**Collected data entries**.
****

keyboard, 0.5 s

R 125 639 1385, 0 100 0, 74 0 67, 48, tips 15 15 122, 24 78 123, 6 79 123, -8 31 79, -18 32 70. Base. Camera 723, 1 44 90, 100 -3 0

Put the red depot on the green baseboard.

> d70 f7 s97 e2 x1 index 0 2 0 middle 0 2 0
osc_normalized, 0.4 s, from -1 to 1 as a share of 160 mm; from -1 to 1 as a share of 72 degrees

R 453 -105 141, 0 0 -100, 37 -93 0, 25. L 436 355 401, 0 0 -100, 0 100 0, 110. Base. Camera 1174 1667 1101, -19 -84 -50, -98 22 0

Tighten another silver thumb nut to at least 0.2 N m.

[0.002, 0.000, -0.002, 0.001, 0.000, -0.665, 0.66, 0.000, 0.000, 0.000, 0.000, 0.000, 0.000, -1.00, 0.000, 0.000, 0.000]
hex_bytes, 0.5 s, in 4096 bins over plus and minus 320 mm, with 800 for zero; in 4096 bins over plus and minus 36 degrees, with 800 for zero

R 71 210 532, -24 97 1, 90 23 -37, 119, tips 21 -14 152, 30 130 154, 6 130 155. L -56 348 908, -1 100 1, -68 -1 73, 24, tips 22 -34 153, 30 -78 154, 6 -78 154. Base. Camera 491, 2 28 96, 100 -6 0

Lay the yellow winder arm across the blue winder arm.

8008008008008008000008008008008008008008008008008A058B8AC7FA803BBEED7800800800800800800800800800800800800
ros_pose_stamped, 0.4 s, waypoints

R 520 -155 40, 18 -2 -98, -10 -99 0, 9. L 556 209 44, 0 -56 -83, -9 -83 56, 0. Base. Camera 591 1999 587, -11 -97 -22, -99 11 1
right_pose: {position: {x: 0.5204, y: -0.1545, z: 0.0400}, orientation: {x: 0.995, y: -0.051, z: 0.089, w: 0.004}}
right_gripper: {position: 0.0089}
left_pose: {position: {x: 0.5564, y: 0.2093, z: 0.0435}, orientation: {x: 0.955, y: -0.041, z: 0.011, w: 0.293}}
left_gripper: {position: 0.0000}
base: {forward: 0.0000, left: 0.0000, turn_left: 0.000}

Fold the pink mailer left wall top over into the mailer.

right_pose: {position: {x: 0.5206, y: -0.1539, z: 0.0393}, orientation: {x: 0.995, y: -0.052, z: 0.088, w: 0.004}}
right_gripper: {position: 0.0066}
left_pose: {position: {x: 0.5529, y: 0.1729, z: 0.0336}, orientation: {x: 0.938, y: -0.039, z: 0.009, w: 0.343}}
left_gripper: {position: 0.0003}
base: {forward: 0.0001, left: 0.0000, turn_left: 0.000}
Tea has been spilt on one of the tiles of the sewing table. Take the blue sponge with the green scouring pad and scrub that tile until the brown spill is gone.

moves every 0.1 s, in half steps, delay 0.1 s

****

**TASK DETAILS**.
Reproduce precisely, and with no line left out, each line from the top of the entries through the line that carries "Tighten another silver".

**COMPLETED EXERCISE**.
keyboard, 0.5 s

R 125 639 1385, 0 100 0, 74 0 67, 48, tips 15 15 122, 24 78 123, 6 79 123, -8 31 79, -18 32 70. Base. Camera 723, 1 44 90, 100 -3 0

Put the red depot on the green baseboard.

> d70 f7 s97 e2 x1 index 0 2 0 middle 0 2 0
osc_normalized, 0.4 s, from -1 to 1 as a share of 160 mm; from -1 to 1 as a share of 72 degrees

R 453 -105 141, 0 0 -100, 37 -93 0, 25. L 436 355 401, 0 0 -100, 0 100 0, 110. Base. Camera 1174 1667 1101, -19 -84 -50, -98 22 0

Tighten another silver thumb nut to at least 0.2 N m.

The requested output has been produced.